ReactDance leads in most metrics. Substantial gains in FIDk/FIDg stem from HFSQ hierarchical modeling. Lowest PFC indicates minimal foot skating. AITS of 1.75s highlights BLC efficiency.

Ablation Study¶

Configuration	FIDg ↓	MPJPE ↓	Note
VAE	18.99	230.21	Posterior collapse, over-smoothing
RVQ-VAE (w PM)	26.98	138.28	Rugged discrete codebook manifold
HFSQ (w/o PM)	10.46	132.19	Lacks progressive masking, lower realism
HFSQ (w PM, Ours)	7.63	132.99	Full model

Key Findings¶

HFSQ's fixed scalar grid provides a "smoother" manifold for diffusion than RVQ-VAE's discrete codebooks.
Progressive masking is a trade-off: it prioritizes realism (FIDg) over minor MPJPE improvements.
Smaller Dense Sliding Window strides are critical for coherence: increasing stride from 4 to 64 significantly degrades FIDcd and BED.

Highlights & Insights¶

"Diffusion-Friendly Manifolds": The performance gap between FSQ and VQ is attributed to latent topology (ordinal scalar grids vs. semantically discontinuous indices) rather than just capacity.
Decoder as a Kinematic Smoother: Instead of explicit post-process stitching, BLC embeds "phase-invariant transition" priors into the decoder during training, allowing it to implicitly stitch parallel blocks.
Hierarchical CFG: Combining HFSQ with LDCFG allows for orthogonal "artistic knobs" to adjust structure and detail independently.

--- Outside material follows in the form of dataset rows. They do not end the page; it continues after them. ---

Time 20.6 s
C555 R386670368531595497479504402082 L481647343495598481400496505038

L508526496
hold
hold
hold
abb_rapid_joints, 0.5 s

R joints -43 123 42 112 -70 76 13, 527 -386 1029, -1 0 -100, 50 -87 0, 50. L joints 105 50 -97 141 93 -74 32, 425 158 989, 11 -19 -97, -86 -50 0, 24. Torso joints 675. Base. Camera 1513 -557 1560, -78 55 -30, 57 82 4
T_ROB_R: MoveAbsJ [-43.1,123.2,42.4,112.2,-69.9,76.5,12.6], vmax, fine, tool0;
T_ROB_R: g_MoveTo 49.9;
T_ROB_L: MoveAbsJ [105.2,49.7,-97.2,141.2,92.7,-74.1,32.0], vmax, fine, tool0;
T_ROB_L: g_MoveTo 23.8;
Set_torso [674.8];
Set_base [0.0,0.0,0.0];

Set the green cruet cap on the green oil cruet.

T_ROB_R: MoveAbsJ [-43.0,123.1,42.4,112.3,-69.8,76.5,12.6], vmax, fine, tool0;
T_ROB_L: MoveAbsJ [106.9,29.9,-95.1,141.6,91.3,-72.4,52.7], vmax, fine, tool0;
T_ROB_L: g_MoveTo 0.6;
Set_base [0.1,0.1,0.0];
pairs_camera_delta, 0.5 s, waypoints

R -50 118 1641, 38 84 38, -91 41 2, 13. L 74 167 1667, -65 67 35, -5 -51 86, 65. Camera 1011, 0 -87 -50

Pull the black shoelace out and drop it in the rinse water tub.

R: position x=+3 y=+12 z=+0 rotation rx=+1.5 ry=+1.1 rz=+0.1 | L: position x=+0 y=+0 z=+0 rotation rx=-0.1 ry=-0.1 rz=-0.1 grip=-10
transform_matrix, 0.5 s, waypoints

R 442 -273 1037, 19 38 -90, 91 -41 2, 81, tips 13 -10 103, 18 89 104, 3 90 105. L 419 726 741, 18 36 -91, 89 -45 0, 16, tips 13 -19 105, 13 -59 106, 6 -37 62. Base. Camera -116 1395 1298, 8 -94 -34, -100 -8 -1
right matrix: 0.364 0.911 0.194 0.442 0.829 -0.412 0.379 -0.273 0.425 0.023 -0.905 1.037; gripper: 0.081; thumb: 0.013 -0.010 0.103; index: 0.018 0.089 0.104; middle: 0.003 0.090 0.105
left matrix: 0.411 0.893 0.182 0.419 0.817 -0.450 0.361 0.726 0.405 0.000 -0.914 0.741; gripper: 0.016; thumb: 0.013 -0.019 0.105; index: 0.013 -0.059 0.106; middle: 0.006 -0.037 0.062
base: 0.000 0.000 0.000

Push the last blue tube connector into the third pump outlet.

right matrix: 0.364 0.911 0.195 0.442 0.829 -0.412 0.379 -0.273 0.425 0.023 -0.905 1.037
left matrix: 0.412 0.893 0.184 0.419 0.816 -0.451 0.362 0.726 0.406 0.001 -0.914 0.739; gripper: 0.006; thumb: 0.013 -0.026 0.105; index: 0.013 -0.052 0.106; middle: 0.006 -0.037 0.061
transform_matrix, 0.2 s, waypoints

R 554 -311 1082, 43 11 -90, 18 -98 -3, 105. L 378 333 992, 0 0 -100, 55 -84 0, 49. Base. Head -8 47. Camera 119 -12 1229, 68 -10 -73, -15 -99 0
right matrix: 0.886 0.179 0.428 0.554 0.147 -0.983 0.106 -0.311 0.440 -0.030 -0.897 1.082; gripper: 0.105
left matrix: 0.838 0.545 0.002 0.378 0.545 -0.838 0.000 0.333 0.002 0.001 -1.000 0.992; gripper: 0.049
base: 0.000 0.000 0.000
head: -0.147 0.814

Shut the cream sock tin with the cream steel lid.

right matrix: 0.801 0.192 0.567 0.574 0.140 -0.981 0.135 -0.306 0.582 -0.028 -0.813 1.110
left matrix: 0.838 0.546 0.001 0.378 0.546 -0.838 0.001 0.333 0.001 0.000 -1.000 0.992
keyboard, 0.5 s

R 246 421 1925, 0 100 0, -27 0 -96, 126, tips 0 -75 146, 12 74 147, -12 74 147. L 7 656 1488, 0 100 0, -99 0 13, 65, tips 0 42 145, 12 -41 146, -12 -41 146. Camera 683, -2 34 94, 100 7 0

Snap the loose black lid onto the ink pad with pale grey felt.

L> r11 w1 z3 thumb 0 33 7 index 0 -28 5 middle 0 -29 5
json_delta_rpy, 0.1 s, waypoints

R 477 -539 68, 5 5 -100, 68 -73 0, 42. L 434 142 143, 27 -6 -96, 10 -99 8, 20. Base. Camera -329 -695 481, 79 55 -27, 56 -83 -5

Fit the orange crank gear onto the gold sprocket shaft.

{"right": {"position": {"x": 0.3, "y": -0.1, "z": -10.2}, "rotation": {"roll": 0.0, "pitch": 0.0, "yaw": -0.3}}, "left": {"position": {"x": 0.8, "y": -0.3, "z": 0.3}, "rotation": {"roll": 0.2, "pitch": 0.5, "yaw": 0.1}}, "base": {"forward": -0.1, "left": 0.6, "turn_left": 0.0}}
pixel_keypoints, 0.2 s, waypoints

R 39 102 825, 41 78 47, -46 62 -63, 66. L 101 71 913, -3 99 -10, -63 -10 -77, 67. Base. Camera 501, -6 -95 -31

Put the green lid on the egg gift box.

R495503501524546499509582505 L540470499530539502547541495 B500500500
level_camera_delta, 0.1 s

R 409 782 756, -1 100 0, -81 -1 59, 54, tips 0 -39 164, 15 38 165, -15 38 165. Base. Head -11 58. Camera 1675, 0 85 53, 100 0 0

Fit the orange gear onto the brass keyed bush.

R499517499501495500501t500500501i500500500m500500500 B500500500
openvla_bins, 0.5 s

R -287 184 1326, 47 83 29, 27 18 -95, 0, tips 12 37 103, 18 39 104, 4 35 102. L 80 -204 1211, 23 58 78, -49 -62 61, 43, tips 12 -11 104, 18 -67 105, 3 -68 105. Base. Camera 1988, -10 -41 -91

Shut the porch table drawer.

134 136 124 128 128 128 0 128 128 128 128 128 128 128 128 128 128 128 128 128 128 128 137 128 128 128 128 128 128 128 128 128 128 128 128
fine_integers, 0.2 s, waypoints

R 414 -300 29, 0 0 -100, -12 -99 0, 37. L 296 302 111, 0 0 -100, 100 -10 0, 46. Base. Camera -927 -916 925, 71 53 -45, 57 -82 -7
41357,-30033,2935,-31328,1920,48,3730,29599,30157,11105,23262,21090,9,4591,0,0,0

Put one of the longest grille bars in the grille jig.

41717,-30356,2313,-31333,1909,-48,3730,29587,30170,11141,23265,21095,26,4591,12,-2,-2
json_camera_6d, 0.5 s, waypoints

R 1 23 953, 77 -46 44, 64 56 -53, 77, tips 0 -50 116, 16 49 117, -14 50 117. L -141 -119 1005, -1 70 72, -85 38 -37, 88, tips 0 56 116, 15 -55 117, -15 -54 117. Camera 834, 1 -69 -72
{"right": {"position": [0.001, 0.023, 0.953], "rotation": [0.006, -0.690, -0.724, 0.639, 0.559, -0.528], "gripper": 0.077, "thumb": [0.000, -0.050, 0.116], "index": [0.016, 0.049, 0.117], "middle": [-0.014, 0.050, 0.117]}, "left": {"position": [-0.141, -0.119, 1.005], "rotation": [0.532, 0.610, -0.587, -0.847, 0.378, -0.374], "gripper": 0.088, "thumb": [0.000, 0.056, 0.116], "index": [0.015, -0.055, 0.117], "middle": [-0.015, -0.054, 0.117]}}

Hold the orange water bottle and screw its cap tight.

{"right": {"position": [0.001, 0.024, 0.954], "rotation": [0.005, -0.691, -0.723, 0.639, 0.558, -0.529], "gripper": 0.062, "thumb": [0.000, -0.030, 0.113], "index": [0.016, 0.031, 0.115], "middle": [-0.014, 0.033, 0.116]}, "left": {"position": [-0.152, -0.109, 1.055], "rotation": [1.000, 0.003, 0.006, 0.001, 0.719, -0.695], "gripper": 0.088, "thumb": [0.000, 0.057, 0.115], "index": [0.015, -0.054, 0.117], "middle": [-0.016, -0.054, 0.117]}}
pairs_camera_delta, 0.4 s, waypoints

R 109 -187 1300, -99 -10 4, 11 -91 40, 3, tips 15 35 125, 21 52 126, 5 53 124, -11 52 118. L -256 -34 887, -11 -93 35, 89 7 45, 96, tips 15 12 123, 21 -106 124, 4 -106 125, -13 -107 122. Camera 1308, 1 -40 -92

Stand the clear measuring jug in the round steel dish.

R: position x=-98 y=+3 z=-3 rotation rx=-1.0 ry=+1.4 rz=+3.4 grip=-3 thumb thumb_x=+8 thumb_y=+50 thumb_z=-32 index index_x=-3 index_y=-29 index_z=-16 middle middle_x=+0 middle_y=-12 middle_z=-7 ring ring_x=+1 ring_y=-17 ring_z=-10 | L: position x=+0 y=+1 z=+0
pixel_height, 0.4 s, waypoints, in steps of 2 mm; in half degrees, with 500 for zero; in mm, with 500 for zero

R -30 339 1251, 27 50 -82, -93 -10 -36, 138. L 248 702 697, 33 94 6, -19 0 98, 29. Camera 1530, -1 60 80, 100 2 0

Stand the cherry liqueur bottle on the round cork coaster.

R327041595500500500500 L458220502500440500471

Limitations & Future Work¶

HFSQ layers lack explicit semantic labeling, reducing interpretability for users.
Finger motions were excluded due to noise in the DD100 dataset.
Generalization is only verified on DD100. Future work aims for narrative-driven choreography and emotional expression.

vs Duolando: Duolando uses single-scale VQ-VAE + autoregressive sampling, resulting in higher IPR (17.42%) and slower inference (4.41s). ReactDance improves quality and speed via HFSQ and BLC.
vs Lodge / EDGE: Lodge uses rigid temporal hierarchies, and EDGE uses inefficient iterative inpainting. ReactDance achieves efficient parallelism by embedding temporal context directly into the representation.

Rating¶

Novelty: ⭐⭐⭐⭐⭐ HFSQ + BLC + LDCFG targetedly address RDG's core pain points in a principled manner.
Experimental Thoroughness: ⭐⭐⭐⭐ Extensive metrics and user studies, though limited to a single dataset.
Writing Quality: ⭐⭐⭐⭐⭐ Excellent motivation derived from dance theory; clear methodology.
Value: ⭐⭐⭐⭐⭐ High utility for virtual avatars and HCI; advances parallel sequence generation.